Ten years ago Michael Morton took a catch worth $100,000 – to mark the anniversary Mary Anne Gill caught up with him.
Michael Morton will never forget the moment he won $100,000 by catching a cricket ball.
His Waipā real estate colleagues, fellow volunteer fire brigade members and mates from St Peter’s Catholic and St John’s College remind him “all the time”, particularly this month.
The catch made ESPN Sport Channel’s plays of the day, a packed house roared in appreciation and thousands of television viewers watched as the bespectacled young man wearing an orange t-shirt plucked the ball – which had been hit for a six – out of the air with his right hand.
Ten years on Michael, 38, a Cambridge property manager, describes the moment as “life-changing”. He used the money to put down a deposit on the house he and wife Nicola still own in Leamington where they live with daughter Reagan, now 16.
It was Wednesday January 8, the Black Caps were playing the fifth and last one dayer against West Indies in a day-night game at Hamilton’s Seddon Park.
Dominion Breweries had come up with a competition running throughout the 2013-14 season against the West Indies and India. Spectators who bought and wore Tui t-shirts and lanyards were eligible to win $100,000 provided they caught a six in one hand.
Five games in, no one had come close – even at Queenstown on New Year’s Day where Corey Anderson pummelled 14 sixes over the boundary.
Michael swapped his day off from Forlongs in Frankton where he worked in the sports department.
He gave blood and plasma at New Zealand Blood Service in the morning and with a bandage around his right elbow protecting the wound he met up with father Peter at the cricket.
They got there early, before the 2pm start, picked the lanyards up at the gate and sat on the lake side embankment.
Nicola had made some pies for them and five overs in Peter started tucking into one of them and was part way through it as Black Caps left armer Mitchell McClenaghan ran in to bowl the third ball of the over to Kieran Powell.
The classy left handed West Indian dispatched the ball over the boundary to bring up the tourists’ 50 runs.
“He sure whacked it.
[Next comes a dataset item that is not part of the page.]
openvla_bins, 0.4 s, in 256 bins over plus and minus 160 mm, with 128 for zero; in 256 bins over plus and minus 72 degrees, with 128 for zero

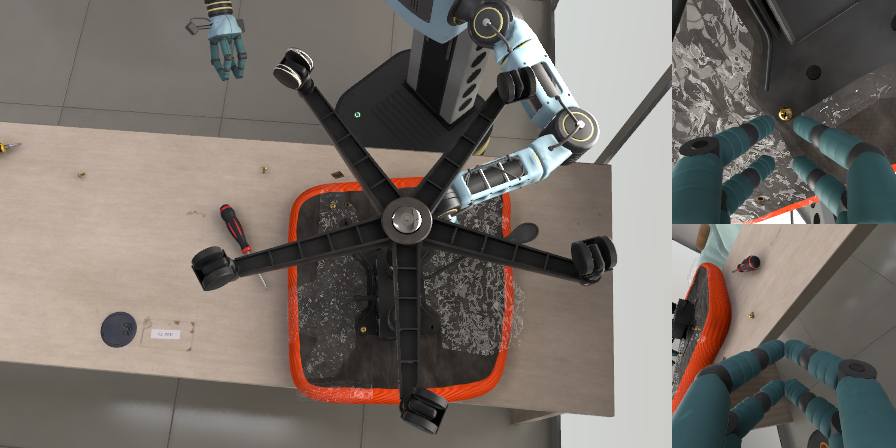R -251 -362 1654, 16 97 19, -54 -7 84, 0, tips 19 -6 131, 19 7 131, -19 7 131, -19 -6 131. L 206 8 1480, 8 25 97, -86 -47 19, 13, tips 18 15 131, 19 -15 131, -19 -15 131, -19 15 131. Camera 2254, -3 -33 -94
It came straight to me. It never looked like going anywhere else,” said Michael, who aside from wearing the orange T shirt, was also wearing jandals and stubbies.
Peter, a Cambridge chartered accountant for years and father of five, shouted to him that the ball was coming.
“I stood up, I didn’t even have to stand all the way up and it went straight in. I was never going to try catching it with two hands. The good thing was he hit it quite flat, because a lot of them they hit really high and gives a chance for lots of people underneath, shoulder to shoulder. It just stuck.”
Michael’s reaction was classic. He spun around and put two arms into the sky, the cricket ball still in his right, bandaged arm.
Peter thrust his left arm skywards with the pie still in the other hand. The crowd rushed to congratulate Michael and his father, chewing furiously, slowly got up to give his son a high five.
Michael threw the ball back and the game continued. A few overs later he was interviewed by commentator Mark Richardson and in an obvious sign he knew his cricket, referred to the former Black Cap as ‘Rigor’, a shortened version of Rigor Mortis because he was such a slow batsman.
Michael had been a classy spin bowler throughout school, played representative cricket for Hamilton and been at Northern Districts’ trials. He no longer played the game but was still an avid fan.
Other media attention followed. The story went global. Michael and Peter were invited into a corporate box and shortly afterwards Nicola turned up having been alerted by friends of the catch.
They left before the match was over – West Indies won by 203 runs to square the series – and went to celebrate with family and friends in Cambridge where they watched the clip “over and over again.”
The catch is on You Tube – just put in “Michael Morton catch”.
He never gets sick of being reminded. “Why would I mind? It’s a happy memory. It’s a pretty good story to tell for the rest of your life.”